L'échographie n'ayant rien montré, une IRM a confirmé la présence d'un nodule le 27 septembre 2024, jour de l'anniversaire de sa fille. Fin novembre, une biopsie a révélé des cellules cancéreuses, lançant un protocole de soin.

Trois options thérapeutiques lui ont été proposées : l'opération (ablation partielle de la prostate), la radiothérapie (cinq séances toutes les trois semaines pendant trois mois) ou la curiethérapie (irradiation interne). Après réflexion et discussion avec sa famille, il a choisi l'opération, car les autres options ne permettent pas un recours à la chirurgie en cas de récidive.

Préparation psychologique et soutien

Le délai entre l'IRM et le diagnostic lui a permis de se préparer mentalement. « L'urologue m'avait dit qu'un nodule laisse peu de doute. Ce ne fut pas un choc, même si ce n'est jamais facile », confie-t-il. Il était plus inquiet d'annoncer la nouvelle à ses enfants, mais a tenté de les rassurer.

Le soutien de son entourage a été essentiel. « L'entourage familial, amical, cela compte beaucoup », souligne-t-il. Son rôle de maire a également joué : après l'annonce à son équipe municipale, les habitants du village (plus de 5 000 habitants) ont été informés et lui ont témoigné de la bienveillance.

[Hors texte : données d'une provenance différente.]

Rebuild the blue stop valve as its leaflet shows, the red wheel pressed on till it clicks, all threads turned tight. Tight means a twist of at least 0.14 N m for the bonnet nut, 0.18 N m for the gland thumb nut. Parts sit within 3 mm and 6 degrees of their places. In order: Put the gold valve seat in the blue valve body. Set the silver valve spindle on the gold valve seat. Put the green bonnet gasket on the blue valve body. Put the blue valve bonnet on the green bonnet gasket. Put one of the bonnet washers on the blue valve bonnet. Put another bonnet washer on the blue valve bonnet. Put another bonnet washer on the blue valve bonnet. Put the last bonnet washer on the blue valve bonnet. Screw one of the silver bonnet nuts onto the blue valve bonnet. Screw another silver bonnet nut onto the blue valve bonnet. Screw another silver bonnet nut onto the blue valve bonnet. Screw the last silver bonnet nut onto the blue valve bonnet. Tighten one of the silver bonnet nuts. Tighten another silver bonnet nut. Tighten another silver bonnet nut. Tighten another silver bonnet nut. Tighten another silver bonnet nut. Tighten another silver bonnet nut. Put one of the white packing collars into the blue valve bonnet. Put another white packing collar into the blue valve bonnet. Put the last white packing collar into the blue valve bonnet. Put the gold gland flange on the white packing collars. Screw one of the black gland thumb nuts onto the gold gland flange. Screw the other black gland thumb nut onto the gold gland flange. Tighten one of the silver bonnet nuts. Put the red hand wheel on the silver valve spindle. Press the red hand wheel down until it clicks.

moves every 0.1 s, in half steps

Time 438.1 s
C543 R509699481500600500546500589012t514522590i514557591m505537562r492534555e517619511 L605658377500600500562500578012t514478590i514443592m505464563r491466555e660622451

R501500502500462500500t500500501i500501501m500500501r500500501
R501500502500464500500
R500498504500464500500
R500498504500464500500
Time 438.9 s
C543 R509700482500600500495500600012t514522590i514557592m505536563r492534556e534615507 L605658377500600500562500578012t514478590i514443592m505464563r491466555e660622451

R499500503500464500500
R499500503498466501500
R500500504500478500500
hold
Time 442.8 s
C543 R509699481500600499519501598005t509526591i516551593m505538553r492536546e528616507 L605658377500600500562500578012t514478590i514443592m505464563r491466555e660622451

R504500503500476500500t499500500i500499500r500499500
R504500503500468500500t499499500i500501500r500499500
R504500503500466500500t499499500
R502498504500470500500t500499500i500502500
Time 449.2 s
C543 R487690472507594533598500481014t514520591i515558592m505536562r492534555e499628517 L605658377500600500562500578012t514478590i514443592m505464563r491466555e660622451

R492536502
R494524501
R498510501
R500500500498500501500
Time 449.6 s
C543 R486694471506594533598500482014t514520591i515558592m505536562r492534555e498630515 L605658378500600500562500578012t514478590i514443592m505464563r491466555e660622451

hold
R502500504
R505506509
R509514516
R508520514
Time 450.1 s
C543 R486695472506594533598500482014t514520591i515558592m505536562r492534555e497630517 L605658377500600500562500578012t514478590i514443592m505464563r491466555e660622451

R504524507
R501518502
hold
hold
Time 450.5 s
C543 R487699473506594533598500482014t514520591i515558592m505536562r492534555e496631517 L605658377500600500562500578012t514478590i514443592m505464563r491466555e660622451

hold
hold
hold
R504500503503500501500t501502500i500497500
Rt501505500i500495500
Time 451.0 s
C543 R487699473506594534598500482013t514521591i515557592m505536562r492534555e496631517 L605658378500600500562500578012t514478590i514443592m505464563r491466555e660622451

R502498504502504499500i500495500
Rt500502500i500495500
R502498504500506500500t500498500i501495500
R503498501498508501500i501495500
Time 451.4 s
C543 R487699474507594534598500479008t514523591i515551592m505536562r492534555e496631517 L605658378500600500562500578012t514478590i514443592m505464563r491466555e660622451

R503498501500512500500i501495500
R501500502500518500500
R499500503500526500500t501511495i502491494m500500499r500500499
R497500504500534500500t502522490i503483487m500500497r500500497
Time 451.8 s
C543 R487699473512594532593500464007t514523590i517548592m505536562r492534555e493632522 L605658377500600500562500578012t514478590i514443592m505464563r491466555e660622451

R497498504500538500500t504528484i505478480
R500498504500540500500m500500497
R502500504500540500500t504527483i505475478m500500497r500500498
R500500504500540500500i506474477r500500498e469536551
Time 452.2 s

Vivre en attendant l'opération

Jusqu'à la veille de l'opération, le 19 mars, il a continué à travailler normalement, présidant même le conseil municipal qui votait le budget. « Cela m'a permis de penser à autre chose », dit-il.

Après l'opération, il a suivi trois mois de repos, mais est revenu au travail après six semaines, se sentant bien. Il a accordé une importance particulière à la rééducation du périnée, commencée avant l'opération, ce qui lui a évité toute incontinence.

Dédramatiser et prévenir

Philippe Vidal insiste sur la nécessité de dédramatiser. « Beaucoup d'hommes me demandent, avec gêne, si cela obère les facultés masculines. Je peux garantir que non », affirme-t-il avec humour.

Il retient plusieurs leçons de cette expérience : « Être confronté à cette épreuve change la vision de la vie, il y a un avant et un après. Nous avons la chance de vivre dans un pays avec un système de santé performant. Et surtout, la prévention est vitale. Sans cette prise de sang, mon histoire aurait pu être très différente. »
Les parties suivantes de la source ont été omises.